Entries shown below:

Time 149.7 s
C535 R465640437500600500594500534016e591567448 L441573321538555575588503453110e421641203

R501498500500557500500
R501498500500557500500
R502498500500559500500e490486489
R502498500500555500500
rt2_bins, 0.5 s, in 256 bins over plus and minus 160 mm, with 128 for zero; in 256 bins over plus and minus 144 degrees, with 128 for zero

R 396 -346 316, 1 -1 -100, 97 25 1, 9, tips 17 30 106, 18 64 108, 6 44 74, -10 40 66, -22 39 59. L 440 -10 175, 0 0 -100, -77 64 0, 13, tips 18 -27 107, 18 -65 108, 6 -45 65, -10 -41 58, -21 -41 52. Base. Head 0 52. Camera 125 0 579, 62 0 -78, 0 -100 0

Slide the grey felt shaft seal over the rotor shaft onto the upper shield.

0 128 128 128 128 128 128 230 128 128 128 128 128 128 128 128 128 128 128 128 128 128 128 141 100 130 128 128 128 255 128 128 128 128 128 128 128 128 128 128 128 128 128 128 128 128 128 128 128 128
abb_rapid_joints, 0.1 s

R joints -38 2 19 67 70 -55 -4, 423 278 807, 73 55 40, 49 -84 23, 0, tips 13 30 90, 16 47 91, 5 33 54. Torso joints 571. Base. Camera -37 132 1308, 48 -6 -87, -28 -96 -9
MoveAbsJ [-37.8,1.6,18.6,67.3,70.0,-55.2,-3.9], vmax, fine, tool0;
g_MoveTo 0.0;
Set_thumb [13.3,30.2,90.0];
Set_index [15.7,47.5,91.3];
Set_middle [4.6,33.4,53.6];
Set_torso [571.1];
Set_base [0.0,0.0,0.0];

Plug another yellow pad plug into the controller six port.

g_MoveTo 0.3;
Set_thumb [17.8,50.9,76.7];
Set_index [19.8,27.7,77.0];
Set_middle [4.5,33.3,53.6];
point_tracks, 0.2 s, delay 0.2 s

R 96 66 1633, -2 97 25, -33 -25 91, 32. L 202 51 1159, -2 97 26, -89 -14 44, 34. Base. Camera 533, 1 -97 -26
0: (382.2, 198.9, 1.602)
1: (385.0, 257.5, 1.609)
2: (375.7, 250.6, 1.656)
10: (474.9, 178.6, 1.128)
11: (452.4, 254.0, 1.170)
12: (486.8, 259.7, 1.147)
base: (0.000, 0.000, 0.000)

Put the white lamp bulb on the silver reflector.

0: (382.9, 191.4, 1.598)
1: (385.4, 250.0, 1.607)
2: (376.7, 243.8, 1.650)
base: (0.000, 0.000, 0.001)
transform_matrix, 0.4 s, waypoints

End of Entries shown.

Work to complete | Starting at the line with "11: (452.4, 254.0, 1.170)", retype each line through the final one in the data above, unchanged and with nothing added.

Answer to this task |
11: (452.4, 254.0, 1.170)
12: (486.8, 259.7, 1.147)
base: (0.000, 0.000, 0.000)

Put the white lamp bulb on the silver reflector.

0: (382.9, 191.4, 1.598)
1: (385.4, 250.0, 1.607)
2: (376.7, 243.8, 1.650)
base: (0.000, 0.000, 0.001)
transform_matrix, 0.4 s, waypoints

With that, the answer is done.